The BBC is reporting that the Government is to give councils powers to have prayers as part of formal meetings - and this is confirmed on the Department for Communities and Local Government website.
Now, as a Liberal Democrat, I'm all for people's freedom to worship. As someone who grew up in evangelical church circles, I believe I have a better understanding than most of the types of opprobrium than can be directed at people for sincerely held views. I believe that the aim of a Liberal Democracy should be to facilitate the freedom of expression and observance for people of all faiths - and none.
There are those - Baronness Warsi, for example - who would have you believe that the freedom to individual expression of faith is under attack. Specifically, that the Christian faith is under attack from something called "Militant Secularism".
I neither subscribe to such a notion nor believe that this is somehow being inflicted on people of faith. I do subscribe to a view of society that says the State, it's institutions and services, and those providing them should do so without fear or favour. This means that they should neither seek to subscribe to one set of religious ideals, impose these on people of other faiths - or none -, nor oppress those of any given faith.

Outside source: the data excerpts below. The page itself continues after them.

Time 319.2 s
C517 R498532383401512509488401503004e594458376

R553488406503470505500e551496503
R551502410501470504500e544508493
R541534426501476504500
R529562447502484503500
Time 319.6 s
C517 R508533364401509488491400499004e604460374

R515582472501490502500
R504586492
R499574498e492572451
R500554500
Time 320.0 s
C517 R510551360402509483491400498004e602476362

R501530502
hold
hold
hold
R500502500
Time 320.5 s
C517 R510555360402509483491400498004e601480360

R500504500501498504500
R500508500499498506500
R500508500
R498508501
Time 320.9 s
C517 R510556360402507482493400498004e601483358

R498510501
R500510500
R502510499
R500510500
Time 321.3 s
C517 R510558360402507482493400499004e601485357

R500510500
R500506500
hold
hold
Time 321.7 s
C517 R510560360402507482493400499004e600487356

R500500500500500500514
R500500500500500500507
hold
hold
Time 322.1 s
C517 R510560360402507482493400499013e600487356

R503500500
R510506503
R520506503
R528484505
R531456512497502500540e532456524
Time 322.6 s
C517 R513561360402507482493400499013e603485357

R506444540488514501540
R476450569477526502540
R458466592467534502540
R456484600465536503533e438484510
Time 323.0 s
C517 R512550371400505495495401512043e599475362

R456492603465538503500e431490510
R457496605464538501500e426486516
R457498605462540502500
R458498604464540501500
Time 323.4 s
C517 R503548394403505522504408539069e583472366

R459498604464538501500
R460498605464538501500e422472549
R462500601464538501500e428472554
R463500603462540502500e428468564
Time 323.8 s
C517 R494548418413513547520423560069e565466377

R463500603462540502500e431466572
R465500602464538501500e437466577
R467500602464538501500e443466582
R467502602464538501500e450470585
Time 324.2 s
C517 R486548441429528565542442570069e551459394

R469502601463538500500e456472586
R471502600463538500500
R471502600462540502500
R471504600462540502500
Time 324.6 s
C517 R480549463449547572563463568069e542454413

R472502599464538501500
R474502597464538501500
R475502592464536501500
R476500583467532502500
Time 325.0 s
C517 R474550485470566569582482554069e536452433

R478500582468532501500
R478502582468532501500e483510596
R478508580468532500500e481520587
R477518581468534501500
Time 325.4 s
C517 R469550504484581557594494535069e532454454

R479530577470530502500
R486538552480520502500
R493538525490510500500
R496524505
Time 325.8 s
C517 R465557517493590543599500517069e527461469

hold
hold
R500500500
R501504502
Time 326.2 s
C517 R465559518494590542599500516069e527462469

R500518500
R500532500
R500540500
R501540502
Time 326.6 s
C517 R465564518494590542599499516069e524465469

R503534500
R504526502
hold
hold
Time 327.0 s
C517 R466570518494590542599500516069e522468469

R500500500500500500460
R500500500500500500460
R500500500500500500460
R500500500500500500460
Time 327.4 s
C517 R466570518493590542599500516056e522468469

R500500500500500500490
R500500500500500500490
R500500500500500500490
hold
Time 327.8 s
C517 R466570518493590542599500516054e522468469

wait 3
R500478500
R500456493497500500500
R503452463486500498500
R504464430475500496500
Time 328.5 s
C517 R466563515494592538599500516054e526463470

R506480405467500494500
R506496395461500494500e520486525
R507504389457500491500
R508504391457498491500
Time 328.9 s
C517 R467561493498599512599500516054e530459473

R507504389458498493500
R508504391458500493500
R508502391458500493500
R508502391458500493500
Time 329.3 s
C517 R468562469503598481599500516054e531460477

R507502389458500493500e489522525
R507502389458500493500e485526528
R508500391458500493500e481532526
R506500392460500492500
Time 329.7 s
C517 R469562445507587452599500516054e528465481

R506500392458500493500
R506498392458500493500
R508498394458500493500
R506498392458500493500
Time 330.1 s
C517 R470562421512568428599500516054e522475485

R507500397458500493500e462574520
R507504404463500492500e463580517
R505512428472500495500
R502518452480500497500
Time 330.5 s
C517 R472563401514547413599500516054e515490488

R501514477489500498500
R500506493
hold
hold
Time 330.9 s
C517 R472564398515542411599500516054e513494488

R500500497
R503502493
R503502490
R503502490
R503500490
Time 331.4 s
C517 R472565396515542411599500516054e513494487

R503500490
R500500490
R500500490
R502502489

In this context, I believe it's completely right and proper that any religious exercise, such as the saying of prayers, does not form a part of the formal proceedings of council meetings. (I would extend this further, to Parliament and Schools for example, but that is an issue for another day...). Should councils wish to have a time for reflection, prayers, or whatever, they should be free to do so, but not as part of their official business.
Such a move is not an attack on the Church of England, faith in general or the Judeo-Christian culture and heritage we have - it's a genuinely Liberal position which recognises that faith is a private rather than collegiate matter. Context, is, as they say, everything.
And this is where I come to the real inspiration for this blog-post; the Communities and Local Goverment Secretary, Eric Pickles. Mr Pickles is quoted as saying, taking the recent High Court judgement against council prayers as his starting point:
"The High Court judgement has far wider significance than just the municipal agenda of Bideford Town Council. For too long, faith has been marginalised in public life, undermining the very foundations of the British nation.
"As a matter of urgency I have personally signed a Parliamentary order to bring into force an important part of the new Localism Act - the general power of competence - that gives councils the vital legal standing that should allow them to continue to hold formal prayers at meetings where they wish to do so.
"This should effectively overtake the ruling and it also shows that greater localism can give local councils the strength and freedom to act in their best interests.
"We will stand for freedom to worship, for Parliamentary sovereignty, and for long-standing British liberties."
I fundimentally disagree with him on the position of faith in public life - and the idea that moving towards greater secularism as society somehow denies the Church's historic importance in the forming of the country.
But the comments that really exercised me were these ones quoted on the BBC website:
"By effectively reversing that illiberal ruling, we are striking a blow for localism over central interference, for freedom to worship over intolerant secularism, for Parliamentary sovereignty over judicial activism, and for long-standing British liberties over modern-day political correctness."
The reason I'm so worked up is that, whilst I can agree with much of it - localism, freedom to worship, a general dislike of society which is too quick to resort to the courts - I cannot agree with his definition of illiberal.
These comments - like those of Baronness Warsi this week - give the lie to the notion that the Tories are more liberal than the previous Labour government, just that it is expressed in a different way. Labour's illiberalism was authoritarian, the Conservative illiberalism is, it transpires, about resistance to change. (This could equally be said of their general view of immigration.).
Whilst they portray their views as liberal, it is a version of liberalism that resists change to time-honoured traditions. A liberalism-of-convenience which is about the freedom to do what we've always done, a freedom to resist societal changes and a freedom to impose "traditional" "values" on those who happen not share those.
That is not a liberalism I can endorse. Mainly because it is not Liberal.